Another question is whether the edit history of the entries can be preserved. For some data set the edit history goes back to 2004.
I hope someone can give me hints on these questions.
Best wishes Jesper
Hi,
I can't speak to the wikibase capabilities directly, but QS via API will always take a bit of time.
One could adapt my Rust core of QuickStatements [1], which also comes with an (experimental but quite advanced) QS syntax parser, generate the JSON for each item, and manually insert it into the `page` table. Parsing and JSON generation would be very fast, and the data addition could be bulk SQL (eg, INSERT thousands of VALUE sets in one command).
Then you'd have to run the metadata update script that comes with MediaWiki/wikibase to get all the links etc. correct and updated. Probably something similar for the SPARQL. And some minor tweaks in the database I guess.
Caveat: It would take a bit of fiddling to adapt the Rust QS to this. Might be worth it as a general solution though, if people would be interested in this.
Cheers, Magnus
[1] https://github.com/magnusmanske/petscan_rs
On Sun, Apr 12, 2020 at 6:18 AM Dr. Jesper Zedlitz jesper@zedlitz.de wrote:
Hopefully this is the right mailing list for my topic.
The German Verein für Computergenealogie is the largest genealogical society in Germany with more than 3,700 members. We are currently considering whether Wikibase is a suitable system for us. Most interesting is the use for our *propographical data*.

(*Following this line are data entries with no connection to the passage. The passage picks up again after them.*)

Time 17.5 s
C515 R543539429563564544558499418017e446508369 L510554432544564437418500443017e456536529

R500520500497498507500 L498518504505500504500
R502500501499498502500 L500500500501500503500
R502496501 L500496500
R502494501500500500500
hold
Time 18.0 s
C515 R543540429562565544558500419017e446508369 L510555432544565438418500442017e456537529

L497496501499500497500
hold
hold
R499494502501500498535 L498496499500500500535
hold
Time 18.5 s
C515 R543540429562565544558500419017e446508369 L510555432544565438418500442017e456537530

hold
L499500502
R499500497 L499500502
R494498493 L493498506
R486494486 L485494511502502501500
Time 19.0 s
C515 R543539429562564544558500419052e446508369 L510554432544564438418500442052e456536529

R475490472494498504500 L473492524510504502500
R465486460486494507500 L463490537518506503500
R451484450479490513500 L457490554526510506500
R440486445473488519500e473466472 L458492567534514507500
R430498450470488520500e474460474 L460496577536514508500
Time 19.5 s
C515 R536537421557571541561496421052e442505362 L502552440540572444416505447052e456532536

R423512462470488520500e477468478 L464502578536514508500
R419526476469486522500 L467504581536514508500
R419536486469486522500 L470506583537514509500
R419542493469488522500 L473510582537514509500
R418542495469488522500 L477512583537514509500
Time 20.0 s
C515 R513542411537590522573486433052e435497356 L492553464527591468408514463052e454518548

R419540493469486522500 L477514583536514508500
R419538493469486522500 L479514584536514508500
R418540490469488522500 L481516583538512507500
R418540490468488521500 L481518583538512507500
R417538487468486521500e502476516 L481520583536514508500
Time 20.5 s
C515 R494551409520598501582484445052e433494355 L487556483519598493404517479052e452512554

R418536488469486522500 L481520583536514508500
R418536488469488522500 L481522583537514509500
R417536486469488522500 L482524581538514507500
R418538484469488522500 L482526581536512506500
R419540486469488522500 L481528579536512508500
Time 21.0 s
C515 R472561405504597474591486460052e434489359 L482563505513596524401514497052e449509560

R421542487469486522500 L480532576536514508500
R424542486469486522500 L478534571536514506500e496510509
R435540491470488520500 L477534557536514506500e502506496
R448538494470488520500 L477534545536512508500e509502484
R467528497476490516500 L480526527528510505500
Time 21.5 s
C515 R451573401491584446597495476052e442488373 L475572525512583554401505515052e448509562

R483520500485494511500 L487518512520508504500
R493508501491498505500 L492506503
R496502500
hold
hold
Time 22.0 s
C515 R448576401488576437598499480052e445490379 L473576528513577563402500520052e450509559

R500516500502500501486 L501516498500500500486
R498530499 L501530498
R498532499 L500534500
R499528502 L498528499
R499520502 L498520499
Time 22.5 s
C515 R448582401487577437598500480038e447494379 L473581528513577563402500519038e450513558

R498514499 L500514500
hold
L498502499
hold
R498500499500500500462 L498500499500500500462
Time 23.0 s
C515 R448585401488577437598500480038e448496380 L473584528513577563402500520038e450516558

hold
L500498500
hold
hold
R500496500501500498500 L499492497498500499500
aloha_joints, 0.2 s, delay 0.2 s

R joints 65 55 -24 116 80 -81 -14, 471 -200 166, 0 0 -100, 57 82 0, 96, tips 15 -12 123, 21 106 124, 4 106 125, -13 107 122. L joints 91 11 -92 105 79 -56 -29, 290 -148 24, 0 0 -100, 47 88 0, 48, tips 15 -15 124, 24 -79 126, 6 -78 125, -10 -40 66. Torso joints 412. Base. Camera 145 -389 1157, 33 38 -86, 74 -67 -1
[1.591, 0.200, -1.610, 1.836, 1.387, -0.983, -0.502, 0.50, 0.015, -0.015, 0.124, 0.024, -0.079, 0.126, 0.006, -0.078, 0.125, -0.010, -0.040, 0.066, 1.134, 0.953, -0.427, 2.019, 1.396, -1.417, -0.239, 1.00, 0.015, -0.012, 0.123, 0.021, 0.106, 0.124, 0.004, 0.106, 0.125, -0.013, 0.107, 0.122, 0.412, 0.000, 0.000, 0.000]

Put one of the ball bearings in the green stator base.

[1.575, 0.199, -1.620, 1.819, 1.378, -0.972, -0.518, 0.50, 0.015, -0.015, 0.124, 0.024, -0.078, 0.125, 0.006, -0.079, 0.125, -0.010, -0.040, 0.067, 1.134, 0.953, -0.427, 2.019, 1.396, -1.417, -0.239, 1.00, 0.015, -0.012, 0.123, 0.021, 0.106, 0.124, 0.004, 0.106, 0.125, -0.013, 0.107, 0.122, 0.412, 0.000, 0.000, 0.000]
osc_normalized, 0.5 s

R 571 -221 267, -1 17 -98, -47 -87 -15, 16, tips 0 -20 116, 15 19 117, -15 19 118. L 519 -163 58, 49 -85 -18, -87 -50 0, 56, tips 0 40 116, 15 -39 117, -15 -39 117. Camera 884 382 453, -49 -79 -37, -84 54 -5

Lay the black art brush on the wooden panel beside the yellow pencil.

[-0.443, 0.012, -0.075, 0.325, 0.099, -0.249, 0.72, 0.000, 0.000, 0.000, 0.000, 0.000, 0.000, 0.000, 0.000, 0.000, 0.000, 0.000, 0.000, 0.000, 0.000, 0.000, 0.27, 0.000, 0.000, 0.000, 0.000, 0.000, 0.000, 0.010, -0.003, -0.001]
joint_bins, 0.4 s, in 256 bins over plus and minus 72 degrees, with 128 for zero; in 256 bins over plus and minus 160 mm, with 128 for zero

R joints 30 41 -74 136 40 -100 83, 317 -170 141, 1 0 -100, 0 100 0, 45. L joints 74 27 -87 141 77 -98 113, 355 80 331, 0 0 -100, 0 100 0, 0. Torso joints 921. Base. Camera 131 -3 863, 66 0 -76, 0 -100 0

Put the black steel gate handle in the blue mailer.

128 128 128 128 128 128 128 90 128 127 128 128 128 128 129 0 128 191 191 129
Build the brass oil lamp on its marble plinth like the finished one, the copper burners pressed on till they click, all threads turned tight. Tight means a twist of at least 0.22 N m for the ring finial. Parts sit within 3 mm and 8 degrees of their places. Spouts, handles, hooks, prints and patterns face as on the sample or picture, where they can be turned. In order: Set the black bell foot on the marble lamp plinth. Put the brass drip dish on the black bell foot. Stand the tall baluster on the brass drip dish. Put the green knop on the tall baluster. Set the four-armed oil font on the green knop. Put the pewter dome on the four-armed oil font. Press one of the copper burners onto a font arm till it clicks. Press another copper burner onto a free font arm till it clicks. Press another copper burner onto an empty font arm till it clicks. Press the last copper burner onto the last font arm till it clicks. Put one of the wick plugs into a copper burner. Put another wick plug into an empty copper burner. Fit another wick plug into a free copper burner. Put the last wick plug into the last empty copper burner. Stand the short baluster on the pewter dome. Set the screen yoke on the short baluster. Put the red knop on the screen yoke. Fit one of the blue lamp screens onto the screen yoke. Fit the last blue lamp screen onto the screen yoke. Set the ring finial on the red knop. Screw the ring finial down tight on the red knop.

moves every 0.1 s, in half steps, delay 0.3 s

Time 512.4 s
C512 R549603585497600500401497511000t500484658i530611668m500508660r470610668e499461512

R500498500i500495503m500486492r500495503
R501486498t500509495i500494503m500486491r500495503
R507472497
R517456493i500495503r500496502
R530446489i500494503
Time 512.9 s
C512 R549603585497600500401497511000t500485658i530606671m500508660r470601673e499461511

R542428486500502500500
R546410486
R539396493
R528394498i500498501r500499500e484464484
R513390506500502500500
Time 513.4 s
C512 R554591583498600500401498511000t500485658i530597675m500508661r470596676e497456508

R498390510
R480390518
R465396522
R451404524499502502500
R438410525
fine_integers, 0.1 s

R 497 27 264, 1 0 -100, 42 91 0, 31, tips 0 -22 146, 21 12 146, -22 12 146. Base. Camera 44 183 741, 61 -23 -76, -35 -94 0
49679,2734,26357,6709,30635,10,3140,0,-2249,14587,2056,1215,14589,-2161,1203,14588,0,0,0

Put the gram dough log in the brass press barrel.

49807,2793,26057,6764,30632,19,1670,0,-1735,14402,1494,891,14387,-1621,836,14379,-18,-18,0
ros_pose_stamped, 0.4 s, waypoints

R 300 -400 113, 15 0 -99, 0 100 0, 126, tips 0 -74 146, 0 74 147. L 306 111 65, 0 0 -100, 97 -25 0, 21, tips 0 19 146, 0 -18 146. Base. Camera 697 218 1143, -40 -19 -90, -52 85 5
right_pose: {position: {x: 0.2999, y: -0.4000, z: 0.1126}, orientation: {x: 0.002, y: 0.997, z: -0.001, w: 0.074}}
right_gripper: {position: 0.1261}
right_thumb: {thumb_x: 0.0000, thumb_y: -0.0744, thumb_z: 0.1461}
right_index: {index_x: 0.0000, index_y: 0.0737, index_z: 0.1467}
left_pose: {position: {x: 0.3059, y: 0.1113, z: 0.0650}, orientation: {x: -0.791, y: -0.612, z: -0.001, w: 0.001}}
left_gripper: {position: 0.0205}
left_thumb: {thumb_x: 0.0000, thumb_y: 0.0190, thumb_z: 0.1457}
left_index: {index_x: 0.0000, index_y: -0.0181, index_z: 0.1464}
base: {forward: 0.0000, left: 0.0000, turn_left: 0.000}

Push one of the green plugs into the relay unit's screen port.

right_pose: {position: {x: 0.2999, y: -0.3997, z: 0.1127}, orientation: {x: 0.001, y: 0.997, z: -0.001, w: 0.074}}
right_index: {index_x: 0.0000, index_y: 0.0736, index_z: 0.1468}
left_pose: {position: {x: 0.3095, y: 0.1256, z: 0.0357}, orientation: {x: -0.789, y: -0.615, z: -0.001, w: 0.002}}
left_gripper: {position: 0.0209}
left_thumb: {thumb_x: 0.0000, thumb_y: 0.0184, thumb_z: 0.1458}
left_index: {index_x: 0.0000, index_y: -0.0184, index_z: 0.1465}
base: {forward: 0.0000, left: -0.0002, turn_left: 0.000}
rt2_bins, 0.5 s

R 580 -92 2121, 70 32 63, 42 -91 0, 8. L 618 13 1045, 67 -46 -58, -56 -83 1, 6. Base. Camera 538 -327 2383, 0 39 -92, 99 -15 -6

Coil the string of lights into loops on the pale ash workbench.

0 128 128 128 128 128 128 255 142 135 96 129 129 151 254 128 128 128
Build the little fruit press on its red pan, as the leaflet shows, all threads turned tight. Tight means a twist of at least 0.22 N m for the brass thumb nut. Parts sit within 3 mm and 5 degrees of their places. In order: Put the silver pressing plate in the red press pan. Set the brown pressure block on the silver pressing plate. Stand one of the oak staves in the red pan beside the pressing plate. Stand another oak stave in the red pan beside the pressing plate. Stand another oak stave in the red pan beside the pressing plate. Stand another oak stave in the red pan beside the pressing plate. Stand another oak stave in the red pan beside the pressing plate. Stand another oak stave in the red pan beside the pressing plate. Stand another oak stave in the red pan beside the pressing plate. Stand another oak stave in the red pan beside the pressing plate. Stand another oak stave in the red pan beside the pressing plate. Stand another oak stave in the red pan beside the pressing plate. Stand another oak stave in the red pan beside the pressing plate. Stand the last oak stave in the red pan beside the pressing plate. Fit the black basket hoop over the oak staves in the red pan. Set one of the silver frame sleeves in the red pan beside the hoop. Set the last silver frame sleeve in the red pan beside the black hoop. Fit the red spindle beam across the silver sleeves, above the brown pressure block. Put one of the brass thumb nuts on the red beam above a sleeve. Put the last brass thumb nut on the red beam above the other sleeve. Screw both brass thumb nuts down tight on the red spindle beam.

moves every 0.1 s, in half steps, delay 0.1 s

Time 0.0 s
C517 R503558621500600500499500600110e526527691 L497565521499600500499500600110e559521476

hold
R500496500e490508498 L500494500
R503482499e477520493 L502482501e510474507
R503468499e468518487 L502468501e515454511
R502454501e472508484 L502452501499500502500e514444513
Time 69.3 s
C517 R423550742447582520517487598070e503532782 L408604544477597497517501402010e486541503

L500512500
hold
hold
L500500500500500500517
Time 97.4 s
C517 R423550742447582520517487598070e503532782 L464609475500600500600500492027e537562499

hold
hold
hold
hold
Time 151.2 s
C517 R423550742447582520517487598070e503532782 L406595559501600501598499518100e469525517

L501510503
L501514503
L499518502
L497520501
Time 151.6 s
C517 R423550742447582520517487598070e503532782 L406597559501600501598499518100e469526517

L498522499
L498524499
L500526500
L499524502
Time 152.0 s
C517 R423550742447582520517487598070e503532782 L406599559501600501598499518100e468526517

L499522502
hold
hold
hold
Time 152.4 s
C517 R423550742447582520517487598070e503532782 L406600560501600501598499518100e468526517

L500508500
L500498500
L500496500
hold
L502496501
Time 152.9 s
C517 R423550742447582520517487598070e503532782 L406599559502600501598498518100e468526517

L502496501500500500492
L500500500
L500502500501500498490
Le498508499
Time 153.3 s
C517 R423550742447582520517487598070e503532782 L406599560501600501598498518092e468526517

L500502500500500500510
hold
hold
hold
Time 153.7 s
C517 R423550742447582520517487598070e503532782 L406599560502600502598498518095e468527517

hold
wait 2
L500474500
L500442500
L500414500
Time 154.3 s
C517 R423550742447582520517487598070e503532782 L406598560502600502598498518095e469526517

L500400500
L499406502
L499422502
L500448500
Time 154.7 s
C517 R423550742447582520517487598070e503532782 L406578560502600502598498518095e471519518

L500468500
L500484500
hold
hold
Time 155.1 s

Prosopographical data can be divided into three classes:
a) well-known and well-studied personalities, typically authors b) lesser-known but well-studied personalities that can be clearly and easily identified in historical sources c) persons whose identifiability in various sources (such as church records, civil record, city directory) has to be established using (mostly manual) record linkage
Data from (a) can be found in the GND of the German National Libarary. For data from class (b) systems such as FactGrid exists. The Verein für Computergenealogie mostly works with data from class (c). We have a huge amount of that kind of data, more than 40 million records. Currently it is stored in several MySQL and MongoDB databases.
This leads me to the crucial question: Is the performance of Wikibase sufficient for such an amount of data? One record for a person will typically result in maybe ten statements in Wikibase. Using QuickStatements or the WDI library I have not been able to insert more than two or three statements per second. It would take month to import the data.
Another question is whether the edit history of the entries can be preserved. For some data set the edit history goes back to 2004.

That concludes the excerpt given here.